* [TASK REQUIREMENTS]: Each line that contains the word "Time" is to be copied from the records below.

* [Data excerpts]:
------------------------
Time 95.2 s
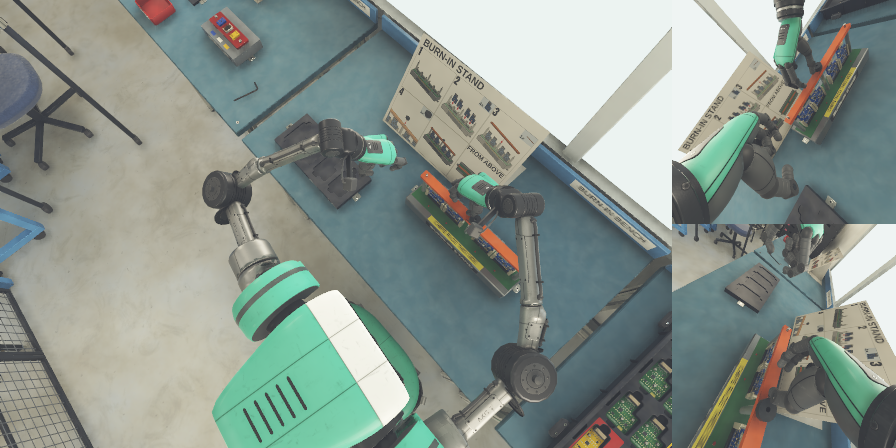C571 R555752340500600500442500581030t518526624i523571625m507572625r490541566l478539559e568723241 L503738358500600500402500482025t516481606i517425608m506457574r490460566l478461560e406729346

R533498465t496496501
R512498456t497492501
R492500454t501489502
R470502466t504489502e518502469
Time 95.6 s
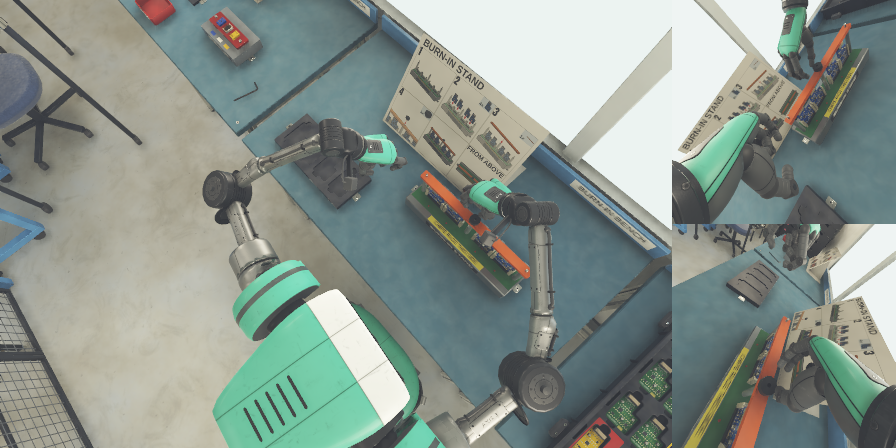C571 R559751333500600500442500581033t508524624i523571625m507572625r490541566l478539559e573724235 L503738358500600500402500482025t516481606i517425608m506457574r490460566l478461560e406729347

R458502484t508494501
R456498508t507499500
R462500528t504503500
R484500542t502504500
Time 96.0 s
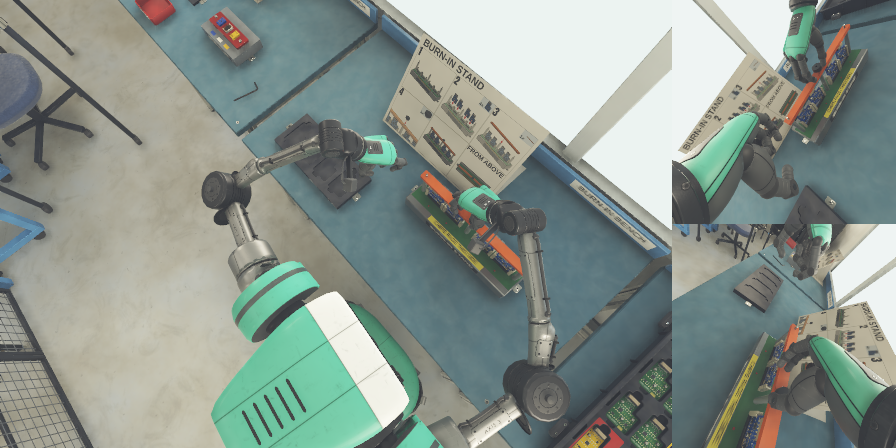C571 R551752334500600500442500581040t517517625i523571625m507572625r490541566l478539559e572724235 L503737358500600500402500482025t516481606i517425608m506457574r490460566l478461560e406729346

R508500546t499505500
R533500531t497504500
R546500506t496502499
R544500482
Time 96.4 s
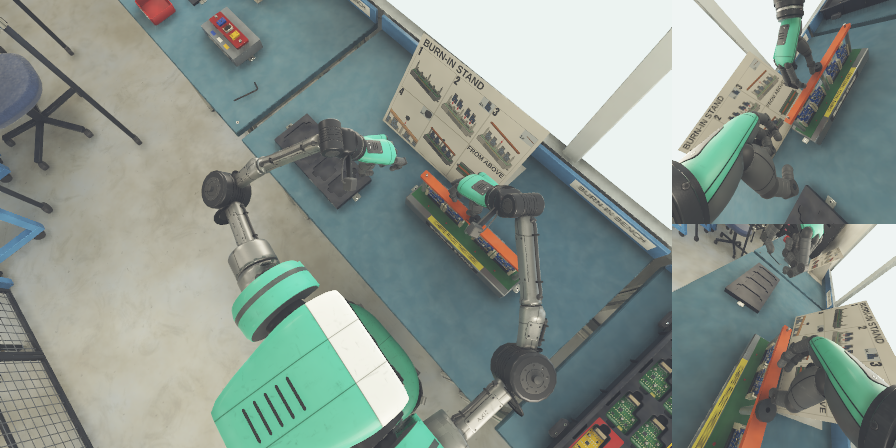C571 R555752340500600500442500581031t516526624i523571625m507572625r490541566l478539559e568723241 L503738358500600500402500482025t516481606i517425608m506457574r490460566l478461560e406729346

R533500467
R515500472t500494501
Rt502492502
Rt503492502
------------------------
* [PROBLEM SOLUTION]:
Time 95.2 s
Time 95.6 s
Time 96.0 s
Time 96.4 s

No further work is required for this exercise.